Giovedì 2 Maggio 2024

Libano, Cisgiordania e Sud-Ovest. I tre fronti che minacciano Israele

L’analista: "Tel Aviv proverà a blindarsi per evitare altri blitz terroristici e si concentrerà su Gaza"

Roma, 10 ottobre 2023 – Cinque fronti. Gaza, la Cisgiordania, il fronte interno, il confine con il Libano e il Golan. Le forze di difesa israeliane hanno altrettanti dossier, ma dopo l’attacco di Hamas – del tutto inatteso in quelle forme e in quella ampiezza – la loro attenzione sarà concentrata su due fronti: Gaza e il terrorismo interno, mentre si tengono pronte per un terzo fronte, quello libanese, che però è ritenuto meno probabile e che non sarà sicuramente aperto da Israele se non, come è stato fatto ieri, in maniera selettiva e in risposta a incursioni e lanci di razzi. Così la pensano anche molti analisti, anche nel nostro Paese.
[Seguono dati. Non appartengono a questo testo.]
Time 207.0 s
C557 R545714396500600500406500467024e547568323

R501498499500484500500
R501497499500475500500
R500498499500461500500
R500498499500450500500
Libano, Cisgiordania e Sud-Ovest. I tre fronti che minacciano Israele
Libano, Cisgiordania e Sud-Ovest. I tre fronti che minacciano Israele

"Il nemico è Hamas. Il nemico è a Gaza, e io non credo – osserva Alessandro Marrone dell’Istituto Affari Internazionali – all’apertura di un fronte in Cisgiordania, al di là di scontri di piazza e dell’azione di qualche gruppo isolato. Questo sia per non disperdere le proprie forze, sia per non indebolire l’Autorità palestinese, già debole di suo. Ritengo che Israele si concentrerà sul fronte interno, per blindarsi da altre incursioni terroristiche in profondità, e naturalmente su Gaza". "Israele ha bisogno di dare una lezione ad Hamas e quindi penso – prosegue Marrone – che non si ponga limiti nel suo intervento a Gaza. Deve dare un segnale di forza e quindi un attacco di terra viene in queste ore considerato dallo stato maggiore israeliano. Il punto è: che tipo di attacco? Con quali obiettivi concreti? Credo che una decisione non sia stata ancora presa e che valutazioni attente siano in corso".

"Un attacco di terra in aree urbane densamente popolate e ostili come quella di Gaza – sottolinea Marrone – presenta parecchi problemi, si presta ottimamente a imboscate e attacchi asimmetrici, come ben vide Tsahal nel 2006 quando entrò nel sud del Libano per rispondere agli attacchi di Hezbollah. Sono passati 17 anni e le forze armate israeliano hanno fatto progressi, ma come abbiamo visto, anche quelle di Hamas. Il problema di Israele è che alcuni obiettivi possono essere raggiunti con l’aviazione o con l’artiglieria, altri no. E quindi, se opterà per un’azione di terra, specie se in profondità, sa che ci sarà un alto prezzo da pagare".

Pur non escludendo nulla in un quadro complesso come quello attuale, l’analista dello Iai non crede invece all’apertura di un fronte nord da parte di Hezbollah. "Al momento – osserva – Hezbollah esprime solidarietà e dal sud del Libano è comunque partita una incursione di Jihad islamica che ha provocato una reazione di Israele e già domenica c’è stato un limitato scambio di colpi di artiglieria tra Hezbollah e Israele. Il punto è che Hezbollah, pur facendo parte dello stesso schieramento iraniano, ha una sua autonomia. L’attacco di sabato è stato un successo di Hamas, non di Hezbollah e se la milizia sciita entrasse in guerra a fianco di Hamas lo farebbe comunque nella sua ombra. Ha poco interesse a farlo".

Marrone ritiene ancora più improbabile un attacco diretto di Israele contro l’Iran. "Uno strike, poniamo, contro i siti nucleari iraniani – osserva – è molto improbabile perché porterebbe a conseguenza difficilmente prevedibili e potenzialmente gravi. Israele quindi, pur convinta delle responsabilità iraniane, si concentrerà sulla sua priorità, che è ridurre il più possibile la minaccia che viene da Gaza".